Transformers: Tokenizer not found after conversion from TF checkpoint to PyTorch

Created on 14 Aug 2019 · 3Comments · Source: huggingface/transformers

🐛 Bug

Model I am using (Bert, XLNet....): GPT2

Language I am using the model on (English, Chinese....): English

The problem arise when using:

[x] the official example scripts: run_generation.py, convert_tf_checkpoint_to_pytorch.py
[ ] my own modified scripts: (give details)

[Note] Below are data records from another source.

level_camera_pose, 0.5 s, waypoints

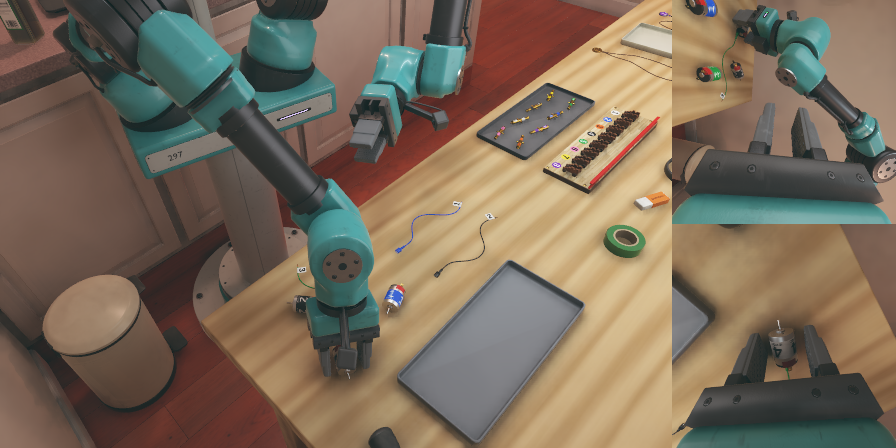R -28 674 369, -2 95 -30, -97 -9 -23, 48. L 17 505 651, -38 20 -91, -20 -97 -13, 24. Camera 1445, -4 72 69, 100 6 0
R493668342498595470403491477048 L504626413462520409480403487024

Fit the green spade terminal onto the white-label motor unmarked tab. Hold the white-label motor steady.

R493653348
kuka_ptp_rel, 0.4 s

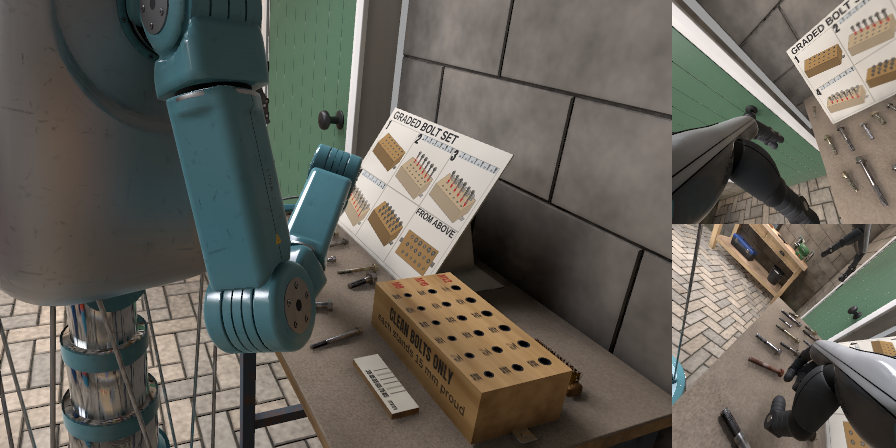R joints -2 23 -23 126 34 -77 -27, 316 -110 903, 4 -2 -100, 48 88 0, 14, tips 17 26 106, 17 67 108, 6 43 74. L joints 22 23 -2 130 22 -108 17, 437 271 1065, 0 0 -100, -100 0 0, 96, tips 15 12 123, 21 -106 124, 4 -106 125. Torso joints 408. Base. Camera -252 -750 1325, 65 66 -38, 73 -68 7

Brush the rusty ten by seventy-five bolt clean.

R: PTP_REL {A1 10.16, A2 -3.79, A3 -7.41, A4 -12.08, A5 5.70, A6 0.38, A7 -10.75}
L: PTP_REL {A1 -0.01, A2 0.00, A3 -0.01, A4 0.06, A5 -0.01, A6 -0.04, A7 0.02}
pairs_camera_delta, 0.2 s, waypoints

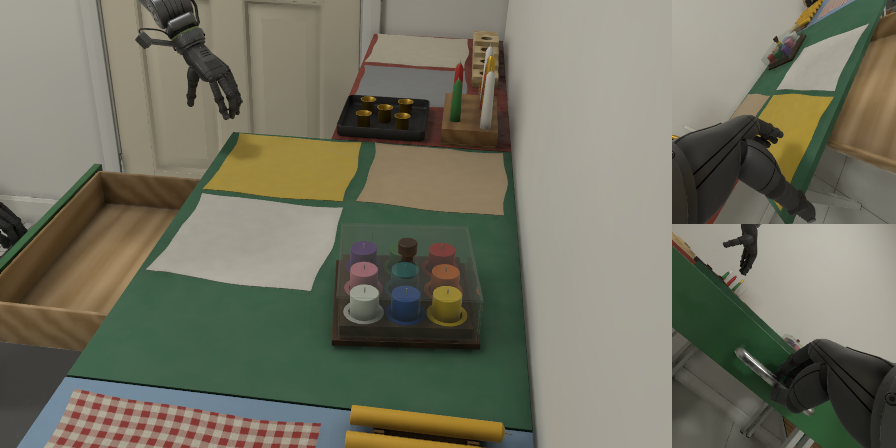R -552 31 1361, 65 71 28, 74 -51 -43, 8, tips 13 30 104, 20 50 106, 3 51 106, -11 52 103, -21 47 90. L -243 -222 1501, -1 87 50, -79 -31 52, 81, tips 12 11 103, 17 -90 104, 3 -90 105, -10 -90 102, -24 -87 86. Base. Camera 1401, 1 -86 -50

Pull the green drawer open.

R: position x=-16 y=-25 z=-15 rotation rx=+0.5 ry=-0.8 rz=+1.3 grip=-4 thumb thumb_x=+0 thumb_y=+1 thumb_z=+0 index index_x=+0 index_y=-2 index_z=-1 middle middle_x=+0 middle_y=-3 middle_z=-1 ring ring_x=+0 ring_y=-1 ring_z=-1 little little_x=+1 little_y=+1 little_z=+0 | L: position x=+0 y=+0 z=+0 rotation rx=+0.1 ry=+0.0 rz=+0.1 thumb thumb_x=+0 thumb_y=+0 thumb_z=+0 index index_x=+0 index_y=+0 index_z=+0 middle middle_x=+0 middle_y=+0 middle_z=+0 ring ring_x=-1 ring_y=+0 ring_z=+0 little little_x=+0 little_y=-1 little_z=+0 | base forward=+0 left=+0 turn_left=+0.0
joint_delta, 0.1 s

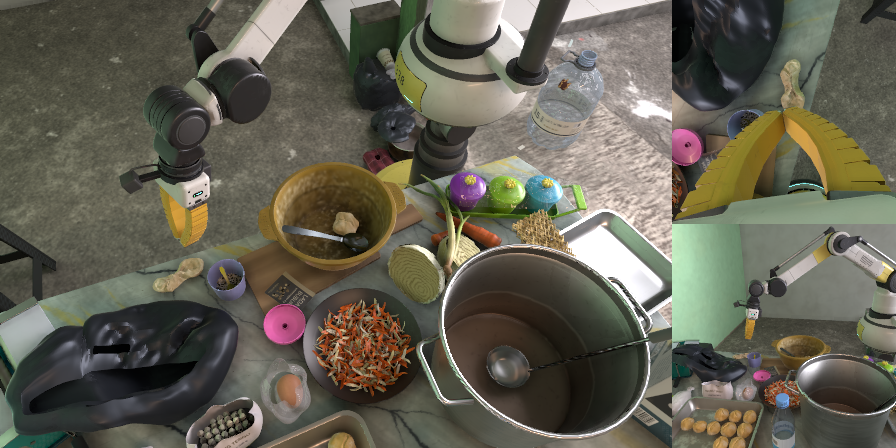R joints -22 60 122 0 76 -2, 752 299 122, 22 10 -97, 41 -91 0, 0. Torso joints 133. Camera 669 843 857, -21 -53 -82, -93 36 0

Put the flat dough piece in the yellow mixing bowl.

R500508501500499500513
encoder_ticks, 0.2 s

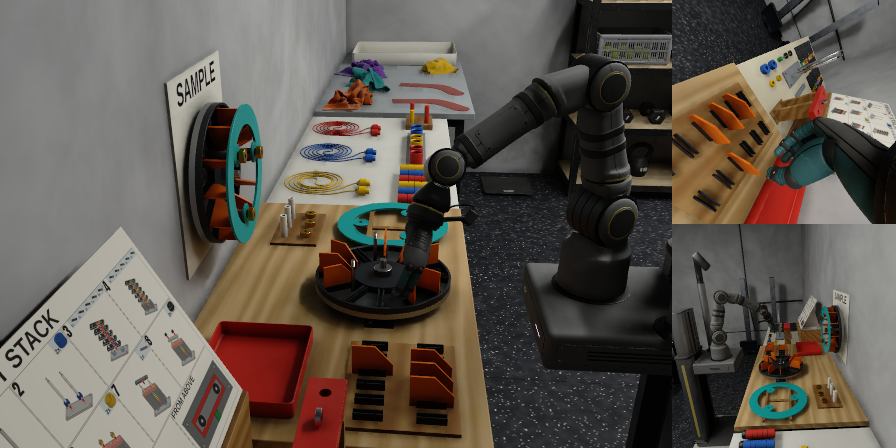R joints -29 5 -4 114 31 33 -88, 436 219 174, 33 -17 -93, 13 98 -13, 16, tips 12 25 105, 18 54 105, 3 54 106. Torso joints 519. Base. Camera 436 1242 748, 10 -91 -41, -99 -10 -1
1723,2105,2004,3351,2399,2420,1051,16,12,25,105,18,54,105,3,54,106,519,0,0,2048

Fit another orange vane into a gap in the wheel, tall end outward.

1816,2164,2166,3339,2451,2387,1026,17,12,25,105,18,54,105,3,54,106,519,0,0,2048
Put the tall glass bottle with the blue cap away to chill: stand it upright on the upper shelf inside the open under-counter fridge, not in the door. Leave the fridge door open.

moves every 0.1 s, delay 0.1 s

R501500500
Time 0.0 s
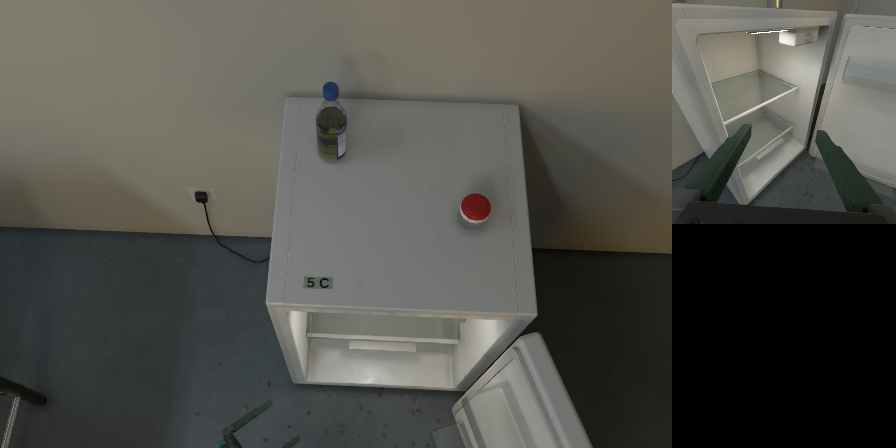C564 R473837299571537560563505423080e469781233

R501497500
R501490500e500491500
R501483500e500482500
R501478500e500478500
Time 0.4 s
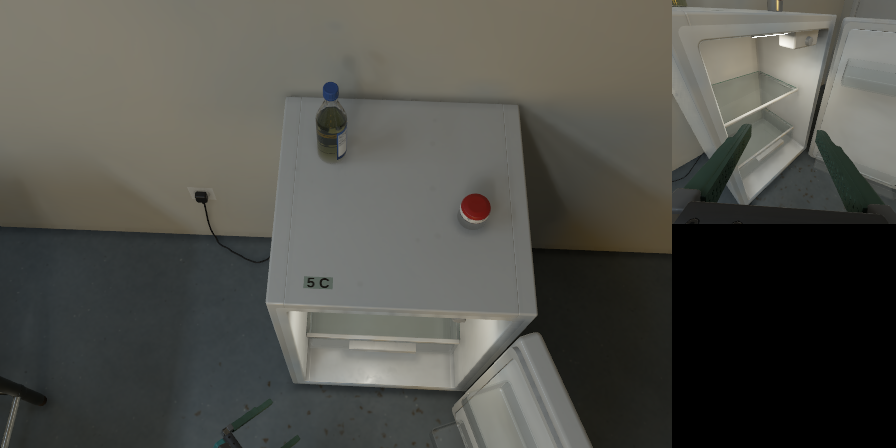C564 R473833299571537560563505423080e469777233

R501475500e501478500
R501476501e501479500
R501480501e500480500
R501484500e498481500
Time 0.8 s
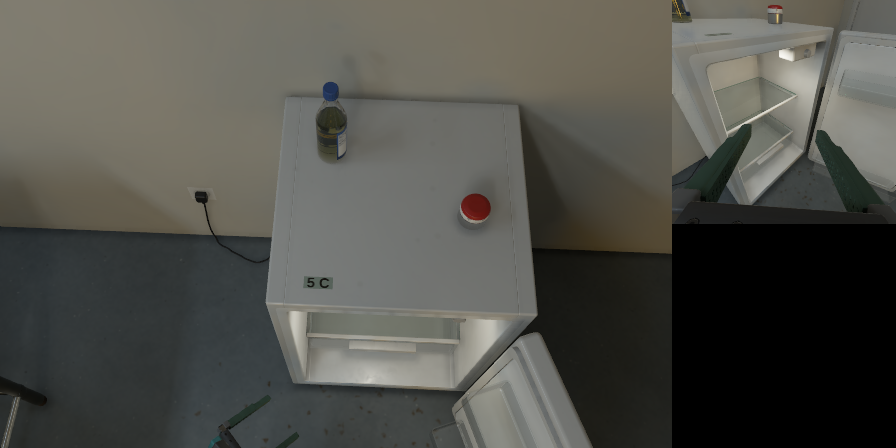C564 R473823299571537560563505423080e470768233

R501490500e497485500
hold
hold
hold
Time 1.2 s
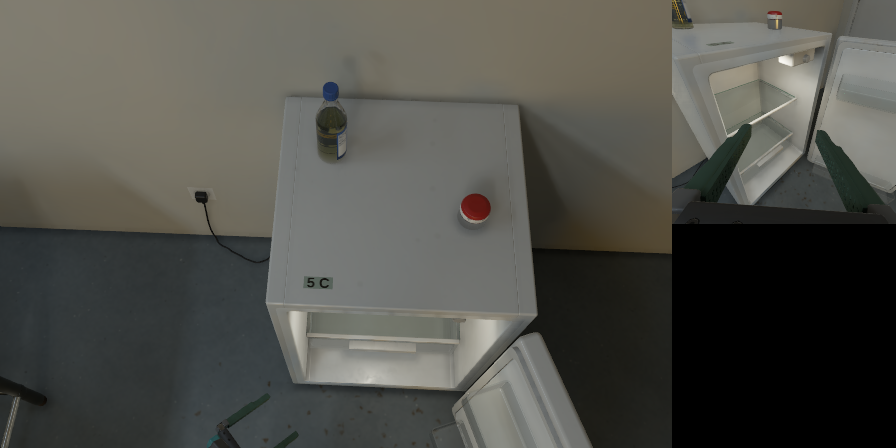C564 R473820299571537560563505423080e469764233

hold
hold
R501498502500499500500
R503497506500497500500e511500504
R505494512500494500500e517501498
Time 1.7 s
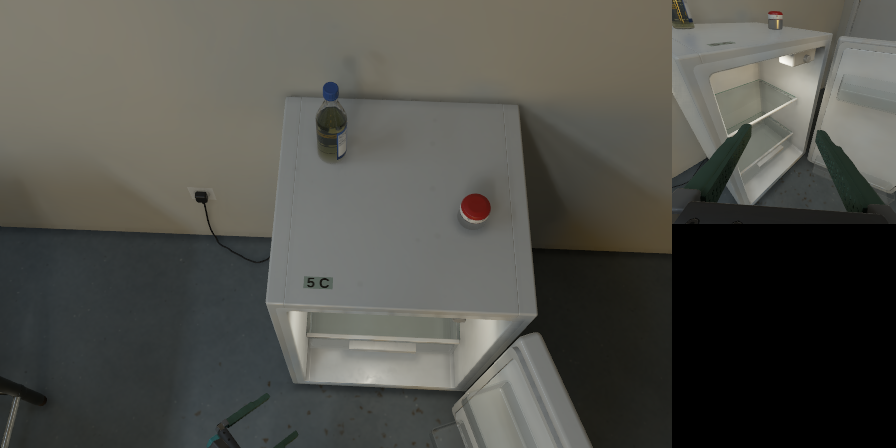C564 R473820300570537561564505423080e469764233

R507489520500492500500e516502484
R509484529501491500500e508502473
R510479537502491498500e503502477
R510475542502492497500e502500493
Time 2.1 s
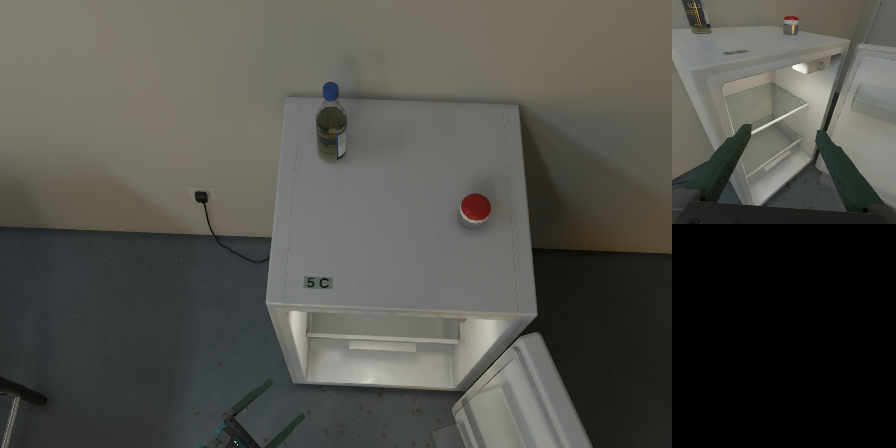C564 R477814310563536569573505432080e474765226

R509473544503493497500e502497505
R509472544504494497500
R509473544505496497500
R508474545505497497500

The tasks I am working on is:

[ ] an official GLUE/SQUaD task: (give the name)
[x] my own task or dataset: Text generation. I finetuned a gpt2 model using Tensorflow and I converted the checkpoint using the convert_tf_checkpoint_to_pytorch.py script to PyTorch. Running run_generation.py from the examples folder results in an error. It seems like the tokenizer is not loaded from the converted model. (Maybe it is not saved?)

To Reproduce

Steps to reproduce the behavior:

Have a tensorflow checkpoint.
Convert it with python pytorch_transformers gpt2 path/to/checkpoint path/to/save/model
Run python run_generation.py --model_type gpt2 --model_name_or_path path/to/saved/model --top_p 0.9 --prompt "Hello Huggingface"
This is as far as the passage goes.